Superspy Rick Tangle
This guy’s clearly no square. He’s one smooth operator. You’ve undoubtedly heard him coolly and ominously introduce himself — at bar or baccarat table or Barcelona bullfight or Bosnian bomb-factory or Biarritz bacchanalia — “The name’s Tangle . . . Rick Tangle”.
Superspy Rick Tangle moves in only the most elite circles, those moneyed crowds heavily populated by curvaceous cuties, rapacious ringleaders and square-jawed jughead thugs. Not to worry! — Rick Tangle knows every angle. He’s a master of dissimulation; he can play it straight, or, if necessary, turn on a dime. Just when a bad guy or a sinister dame thinks they’ve got him pegged, Rick surprises them with yet another side of his character. He’s a straight-shooter that manages to negotiate every twist and turn of each new caper.
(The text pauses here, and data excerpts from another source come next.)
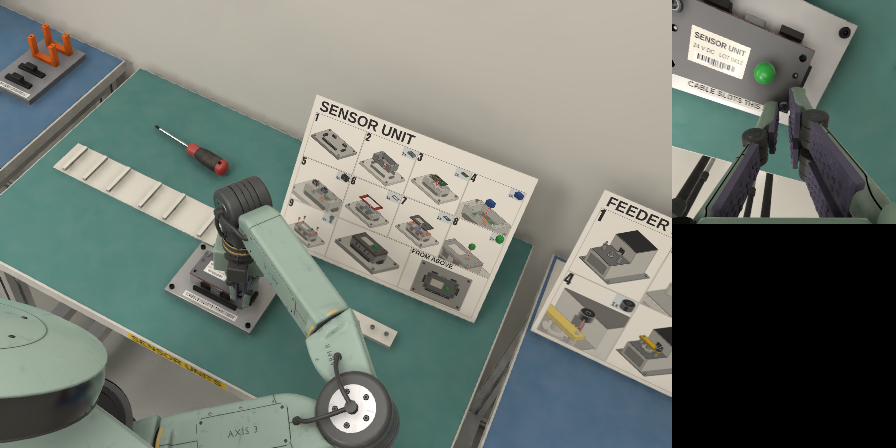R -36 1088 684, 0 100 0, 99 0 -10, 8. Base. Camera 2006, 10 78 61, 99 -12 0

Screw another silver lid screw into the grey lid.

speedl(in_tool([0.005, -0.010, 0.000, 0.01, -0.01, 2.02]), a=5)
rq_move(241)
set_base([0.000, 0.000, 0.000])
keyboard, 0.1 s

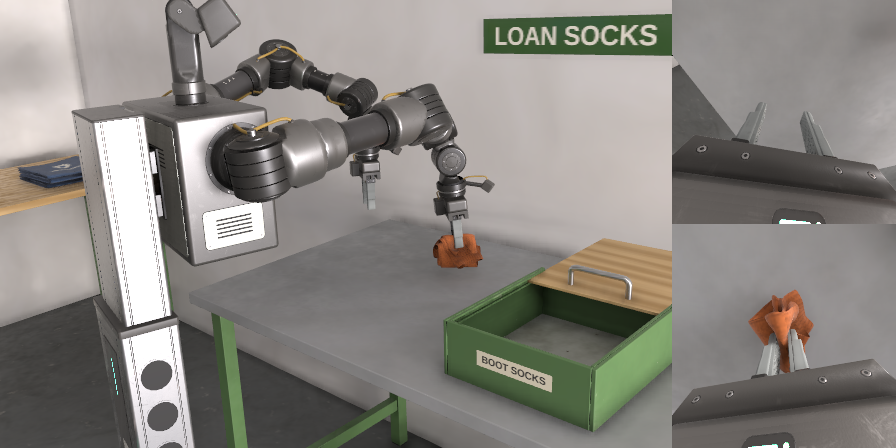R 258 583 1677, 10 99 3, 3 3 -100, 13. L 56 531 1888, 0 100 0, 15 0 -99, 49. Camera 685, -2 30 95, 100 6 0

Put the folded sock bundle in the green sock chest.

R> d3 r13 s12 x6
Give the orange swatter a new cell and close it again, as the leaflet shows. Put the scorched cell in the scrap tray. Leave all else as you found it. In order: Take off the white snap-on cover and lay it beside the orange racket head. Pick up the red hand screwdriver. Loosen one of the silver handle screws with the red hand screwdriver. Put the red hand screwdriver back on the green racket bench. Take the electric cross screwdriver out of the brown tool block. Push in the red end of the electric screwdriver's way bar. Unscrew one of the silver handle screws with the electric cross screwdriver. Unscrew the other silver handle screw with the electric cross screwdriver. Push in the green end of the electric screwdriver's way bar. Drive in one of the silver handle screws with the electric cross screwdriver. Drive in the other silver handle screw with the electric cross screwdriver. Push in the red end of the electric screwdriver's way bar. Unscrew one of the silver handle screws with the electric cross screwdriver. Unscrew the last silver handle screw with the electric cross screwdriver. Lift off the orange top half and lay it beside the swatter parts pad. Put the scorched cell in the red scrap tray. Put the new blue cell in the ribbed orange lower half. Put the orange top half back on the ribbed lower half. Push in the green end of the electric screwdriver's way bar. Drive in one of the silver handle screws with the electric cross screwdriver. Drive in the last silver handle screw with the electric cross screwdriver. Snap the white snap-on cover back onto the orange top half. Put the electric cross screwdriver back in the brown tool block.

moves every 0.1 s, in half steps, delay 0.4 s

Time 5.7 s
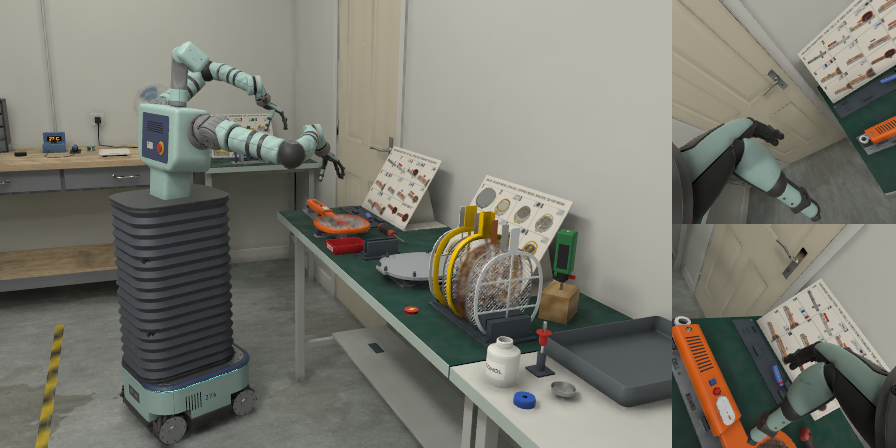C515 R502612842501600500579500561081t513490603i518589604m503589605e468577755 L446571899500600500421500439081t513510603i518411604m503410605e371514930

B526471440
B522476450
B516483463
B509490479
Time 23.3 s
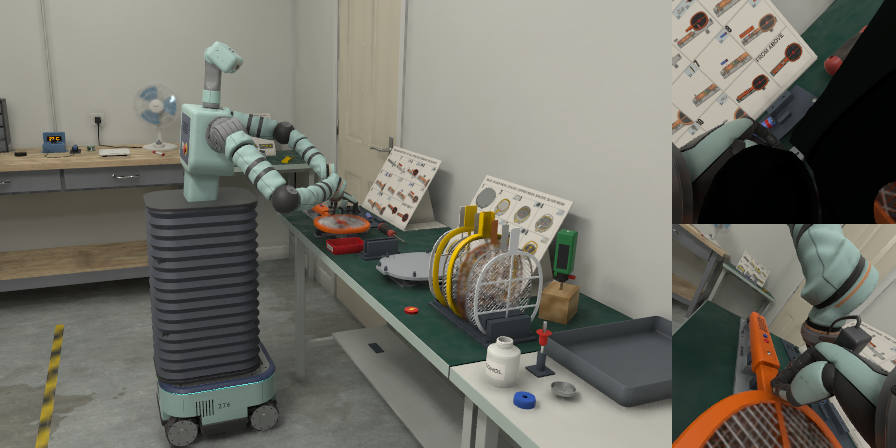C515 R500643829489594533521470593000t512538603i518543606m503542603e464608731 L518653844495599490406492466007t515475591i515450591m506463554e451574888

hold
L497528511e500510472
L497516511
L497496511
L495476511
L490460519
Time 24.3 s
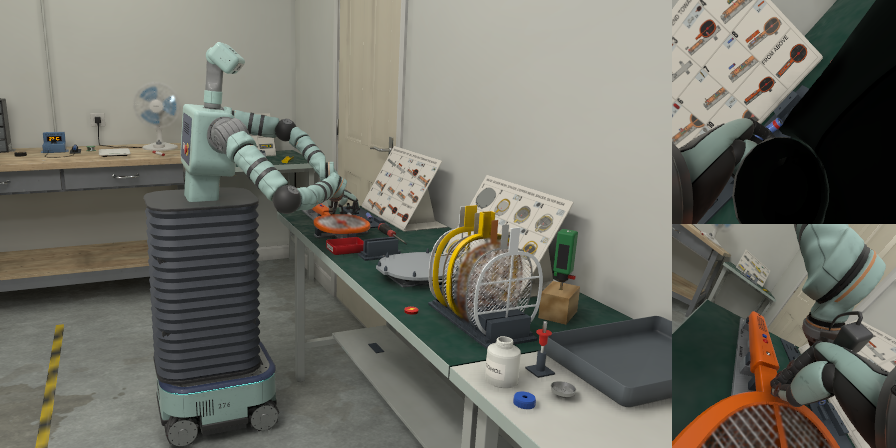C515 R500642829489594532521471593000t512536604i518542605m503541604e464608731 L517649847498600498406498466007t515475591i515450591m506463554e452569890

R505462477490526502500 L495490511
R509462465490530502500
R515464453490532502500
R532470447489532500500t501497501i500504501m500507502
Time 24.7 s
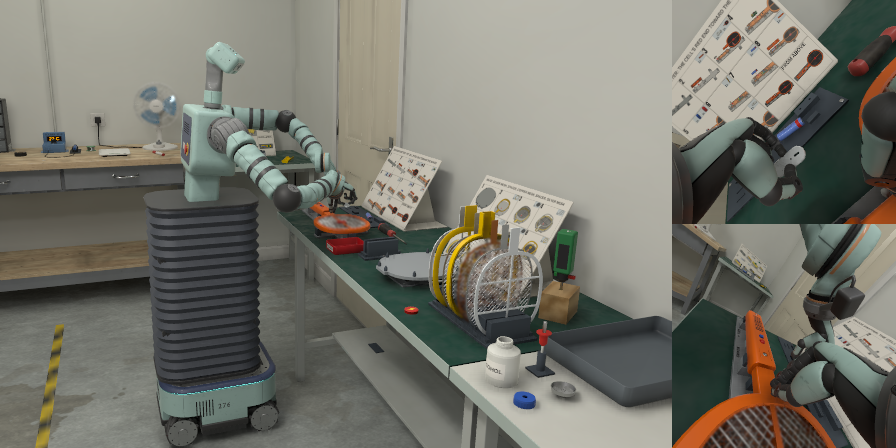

And he’s a superspy with supersenses and instincts to match, always seeming to intuitively grasp what’s coming at him from around the next corner. You’ll never catch Rick with his pants down (unless that was his intent).
So don’t go ‘round and ‘round in a desperate search for an exciting espionage action/adventure flick; just look for Rick Tangle in his new blockbuster, “From the Pentagon to Red Square with Love (and Bullets)”.